This is stifling Machine Learning Research
Most of my content revolves around machine learning research/ideas. There is a reason for this. While coding-heavy tutorial articles/videos are more popular and valuable, technologies change over time. The ideas and nuances of the techniques however don’t. My goal is to take these complex machine learning concepts that are often found in papers/research and introduce them to you so that you can choose what tool you need to use in your specific context. This article is different. In it, I will take a step back and talk about the peer review system.
There are so many papers being published that if one were stack them on each other as they are published the top of the stack would be moving faster than the speed of light. This raises a paradox because nothing can move faster than the speed of light.The paradox is resolved when we realize the top of the stack of articles is carrying no information.
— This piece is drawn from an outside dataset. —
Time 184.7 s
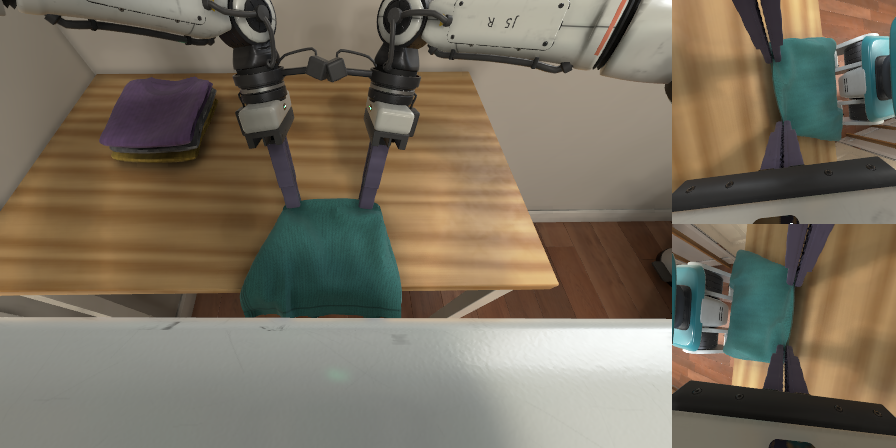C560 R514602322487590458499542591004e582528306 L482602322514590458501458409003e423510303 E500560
Old physics joke about peer review and the flood of papers being published
Specifically, I will talk briefly about what is, and then what benefits it provides. I will also talk about why we need an overhaul and provide some suggestions on how it could be achieved. The goal of this article is to generate bring attention to the situation and generate some discussion on the system and how it can be improved.
An Introduction
Let’s first understand the basic mechanics of the Peer Review system. Generally, there are 3 parties involved: the author, the editor, and the (in most cases anonymous) reviewers. The author submits a paper which is then passed around to the reviewers. These reviewers comment on multiple aspects of the paper, suggesting improvements etc. The editor then looks at all these reviews. If there is a largely negative review, editor might reject the paper. Otherwise, they will pass the feedback back to the author, who will then enact these changes. This process happens till the paper is published in a journal/publication.
Benefits
Why is this system so spread throughout science? Such an expert provides certain benefits:
- It allows for feedback from multiple sources. Different reviewers are going to bring different experiences and look for different things. This can help in catching errors compared to having just one person/group looking at things.
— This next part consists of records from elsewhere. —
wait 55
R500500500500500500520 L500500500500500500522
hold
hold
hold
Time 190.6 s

- Enables experts to verify the work. This is why replicable research is so important.
- If the author is angling for a particular journal, feedback from experienced reviewers will give them pointers on presentation, content, and tone.
Weaknesses
To say the Peer Review system is bad would be inaccurate. It is responsible for many of the great progress of the modern world. However, it is outdated and needs to be updated. There are a few areas where the Peer Review System is failing Machine Learning Research.
- Inconsistency. This is a huge problem with the Peer Review system. The video above explains this in pretty great detail. Identical papers might be accepted or rejected by different editors/reviewers.
- Can kill innovation. In one of the most ironic twists, this system can destroy innovation. Imagine this scenario. You’re a researcher/Ph.D. student. Being published in the prestigious journal ABC will boost your career. You’re going to do research closely aligned with this publication. Getting too creative will actively hurt your chances of getting published here. Similar story for getting funding to pursue your research.
- Misaligned incentives. Many researchers are just incentivized to publish things. Imagine you’re a researcher at Google. You get bonuses per accepted publication. You decide to go for publication ABC. You go through previous papers in ABC, take a paper, and make some changes to its findings. Then you present it. Your paper is accepted in and you make a nice bonus. This is the reason why so many papers/architectures are just tweaks of what is already done. Also, the reason why you see so many Google/Facebook/Big Company papers on arXiv. Why is this a problem? This floods the space with many lower-quality papers. That makes it harder to sift through to find interesting/innovative papers. It also diverts resources away from good research.
How to Fix This
Far be it from me to criticize without giving solutions/improvements. Here are some ways that we can work towards fixing the problems of this system.
Compensate Reviewers (well)
This might come as a surprise to you. What good would that do? By compensating reviewers we can demand higher quality work from them. The review becomes a part of their work. This will let them dedicate more time and effort to the cause. This will allow for a greater quality of feedback and discourse around the paper/topics. More time spent on review will also naturally reduce the inconsistency in the process. Such a vital aspect of knowledge growth should not be left unpaid.
Standardization
Many prestigious Machine Learning journals have some kind of a checklist. However, there is a lack of standardization/SOPs with which ML research can be evaluated. Such a move would allow people to have a clearer direction and increase the quality of submissions/drafts. Here is a part of the Machine Learning Reproducibility Checklist being pushed for by many prominent researchers in the field.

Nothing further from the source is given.